The first use of a slightly free press was religious. Among the first profitable texts to come from Gutenberg’s press, ironically, were fill-in-the-blank forms for the very indulgences (that is, time off in Purgatory) whose prolific selling in the 1510s to finance the beginnings of Julius II’s Basilica of St. Peter’s in Rome, and Michelangelo’s painting in the Sistine Chapel (irony upon irony), outraged Martin Luther, the success of whose Reformation depended on… the printing press.3
The Church of Faith had earlier and repeatedly challenged the Church of Power— for example, the Henricians from the 1110s, the Cathars from the 1140s, the Waldensians from the 1170s, the Lollards from the 1380s—but failed in a Europe without printing and its widening of literacy.
The economic historian Jared Rubin has shown a powerful effect on the Reformation of closeness to printing presses.4
It was, according to her, the printing press which made possible/successful the Protestant Reformation (understand: not the powerful Renaissance humanist European movement).
So, although the Lutherian and Calvinist Protestant Reformations do show strong influence of humanism (Luther and Calvin were trained by Renaissance humanist philosophers), it would not be true that the main force of liberalism in the Church and religion in general is humanism.
I put that in contrast with Steven Pinker quote below (from the episode “Steven Pinker vs Nick Spencer • Have science, reason and humanism replaced faith?” of the show “The Big Conversation”, by Premier Unbelievable, online June 2018, around 3rd minute):
Journalist: Obviously in the book you make the case that science, reason, human are largely responsible for this progress. To what extent do you see Christianity, religion in general, as being a help or a hindrance in the progress ?
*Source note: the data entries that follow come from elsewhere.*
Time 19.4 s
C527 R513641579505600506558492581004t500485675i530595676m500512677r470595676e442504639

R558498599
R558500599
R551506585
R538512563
Pinker: (…) The institutions evolve, including religious institutions, including some but not all Christian denominations, and if institutions I think largely under the influence of Enlightenment values back off from the literal supernatural beliefs, back off from the iron age morality in a lot of the Old Testament such as capital punishment for homosexuals, and begin to align their goals with humanistic ones, then they can be a force for tremendous good by mobilizing communities, by encouraging altruism, but it depends very much on the extent to which each institution commits itself to humanistic values.
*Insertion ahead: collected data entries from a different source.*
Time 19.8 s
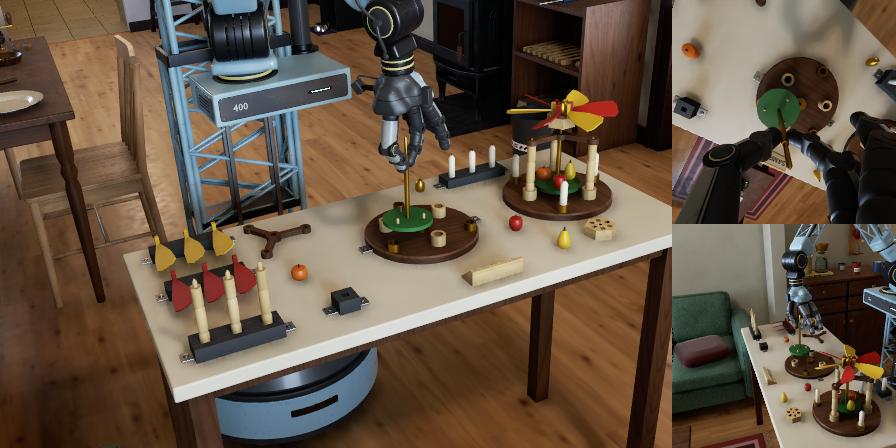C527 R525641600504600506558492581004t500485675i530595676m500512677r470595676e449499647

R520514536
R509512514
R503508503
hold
Question: This is how I would like to open this topic and question. What is the main source of humanism in religion? By “humanism” I understand here Reason, science, autonomy/individualism.
Disclosure: Deirdre McCloskey described herself as a “postmodern free-market quantitative Episcopalian feminist Aristotelian” (her website).
 Not saying that this is the only form of humanism, let alone the only form of humanism allowed to exist.